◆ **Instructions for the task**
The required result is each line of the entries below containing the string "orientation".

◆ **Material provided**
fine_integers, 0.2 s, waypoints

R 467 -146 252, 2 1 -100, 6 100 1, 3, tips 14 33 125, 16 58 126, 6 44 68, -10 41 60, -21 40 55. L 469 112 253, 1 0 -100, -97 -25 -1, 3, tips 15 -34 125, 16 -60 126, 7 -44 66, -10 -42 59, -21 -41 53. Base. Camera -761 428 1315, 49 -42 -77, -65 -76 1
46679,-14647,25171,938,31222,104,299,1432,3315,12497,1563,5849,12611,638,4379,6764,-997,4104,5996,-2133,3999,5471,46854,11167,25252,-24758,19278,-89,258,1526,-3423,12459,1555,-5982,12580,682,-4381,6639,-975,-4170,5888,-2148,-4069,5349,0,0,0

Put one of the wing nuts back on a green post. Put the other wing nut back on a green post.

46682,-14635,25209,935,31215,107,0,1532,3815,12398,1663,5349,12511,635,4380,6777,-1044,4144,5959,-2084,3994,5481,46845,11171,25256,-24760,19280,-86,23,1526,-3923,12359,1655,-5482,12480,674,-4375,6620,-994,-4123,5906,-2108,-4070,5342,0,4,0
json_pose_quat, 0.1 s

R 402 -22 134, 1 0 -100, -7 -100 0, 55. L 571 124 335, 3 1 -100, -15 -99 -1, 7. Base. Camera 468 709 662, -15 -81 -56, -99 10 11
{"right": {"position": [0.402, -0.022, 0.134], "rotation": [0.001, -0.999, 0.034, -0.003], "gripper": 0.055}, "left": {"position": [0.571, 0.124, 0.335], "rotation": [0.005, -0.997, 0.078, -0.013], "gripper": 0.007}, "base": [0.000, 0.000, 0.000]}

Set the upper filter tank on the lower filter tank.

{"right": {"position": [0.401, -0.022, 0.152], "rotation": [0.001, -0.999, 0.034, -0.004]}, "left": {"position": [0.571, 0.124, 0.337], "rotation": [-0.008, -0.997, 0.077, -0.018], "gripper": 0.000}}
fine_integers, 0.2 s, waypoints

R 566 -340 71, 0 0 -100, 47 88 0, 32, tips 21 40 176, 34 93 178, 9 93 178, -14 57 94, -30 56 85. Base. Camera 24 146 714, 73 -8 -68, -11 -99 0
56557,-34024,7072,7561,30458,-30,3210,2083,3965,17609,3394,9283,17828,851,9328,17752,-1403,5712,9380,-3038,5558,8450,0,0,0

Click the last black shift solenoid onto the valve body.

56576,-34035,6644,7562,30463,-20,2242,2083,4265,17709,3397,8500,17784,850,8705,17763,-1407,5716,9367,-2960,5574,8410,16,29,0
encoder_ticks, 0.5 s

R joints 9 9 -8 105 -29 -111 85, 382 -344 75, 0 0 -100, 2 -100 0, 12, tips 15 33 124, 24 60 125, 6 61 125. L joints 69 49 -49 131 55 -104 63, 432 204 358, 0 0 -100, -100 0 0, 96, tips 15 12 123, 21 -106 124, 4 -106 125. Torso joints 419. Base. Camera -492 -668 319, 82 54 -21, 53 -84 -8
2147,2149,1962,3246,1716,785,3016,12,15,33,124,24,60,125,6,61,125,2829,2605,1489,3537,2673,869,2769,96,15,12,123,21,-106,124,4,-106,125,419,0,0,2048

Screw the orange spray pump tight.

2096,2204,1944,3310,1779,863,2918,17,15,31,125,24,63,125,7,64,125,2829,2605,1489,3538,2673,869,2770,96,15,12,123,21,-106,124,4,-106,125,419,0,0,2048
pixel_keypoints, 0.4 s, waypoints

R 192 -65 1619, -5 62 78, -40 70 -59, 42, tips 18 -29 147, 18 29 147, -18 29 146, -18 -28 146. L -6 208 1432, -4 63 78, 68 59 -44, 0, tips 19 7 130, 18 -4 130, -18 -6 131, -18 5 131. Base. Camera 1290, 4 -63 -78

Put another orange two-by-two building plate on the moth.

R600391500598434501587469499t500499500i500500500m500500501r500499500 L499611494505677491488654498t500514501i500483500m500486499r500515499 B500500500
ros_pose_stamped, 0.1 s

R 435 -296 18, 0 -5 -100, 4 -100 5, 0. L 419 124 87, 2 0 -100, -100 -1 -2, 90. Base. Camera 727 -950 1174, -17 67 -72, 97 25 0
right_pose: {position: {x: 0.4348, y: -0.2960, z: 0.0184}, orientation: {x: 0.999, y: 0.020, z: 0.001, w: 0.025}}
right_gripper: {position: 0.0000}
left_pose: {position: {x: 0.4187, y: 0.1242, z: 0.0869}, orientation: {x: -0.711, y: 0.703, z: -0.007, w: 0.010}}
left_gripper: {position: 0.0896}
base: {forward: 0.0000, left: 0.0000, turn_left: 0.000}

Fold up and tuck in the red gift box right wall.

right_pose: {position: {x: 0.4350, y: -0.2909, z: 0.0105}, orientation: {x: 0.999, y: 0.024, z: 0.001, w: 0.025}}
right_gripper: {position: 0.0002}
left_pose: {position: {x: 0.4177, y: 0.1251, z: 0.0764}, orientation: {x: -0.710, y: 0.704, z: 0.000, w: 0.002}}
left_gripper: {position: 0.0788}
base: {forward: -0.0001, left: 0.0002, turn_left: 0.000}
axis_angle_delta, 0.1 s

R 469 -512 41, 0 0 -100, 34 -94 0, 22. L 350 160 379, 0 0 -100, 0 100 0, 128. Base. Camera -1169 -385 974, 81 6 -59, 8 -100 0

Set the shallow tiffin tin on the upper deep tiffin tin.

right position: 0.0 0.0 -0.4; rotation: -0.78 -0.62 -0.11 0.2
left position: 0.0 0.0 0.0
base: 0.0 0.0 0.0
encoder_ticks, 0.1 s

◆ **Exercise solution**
right_pose: {position: {x: 0.4348, y: -0.2960, z: 0.0184}, orientation: {x: 0.999, y: 0.020, z: 0.001, w: 0.025}}
left_pose: {position: {x: 0.4187, y: 0.1242, z: 0.0869}, orientation: {x: -0.711, y: 0.703, z: -0.007, w: 0.010}}
right_pose: {position: {x: 0.4350, y: -0.2909, z: 0.0105}, orientation: {x: 0.999, y: 0.024, z: 0.001, w: 0.025}}
left_pose: {position: {x: 0.4177, y: 0.1251, z: 0.0764}, orientation: {x: -0.710, y: 0.704, z: 0.000, w: 0.002}}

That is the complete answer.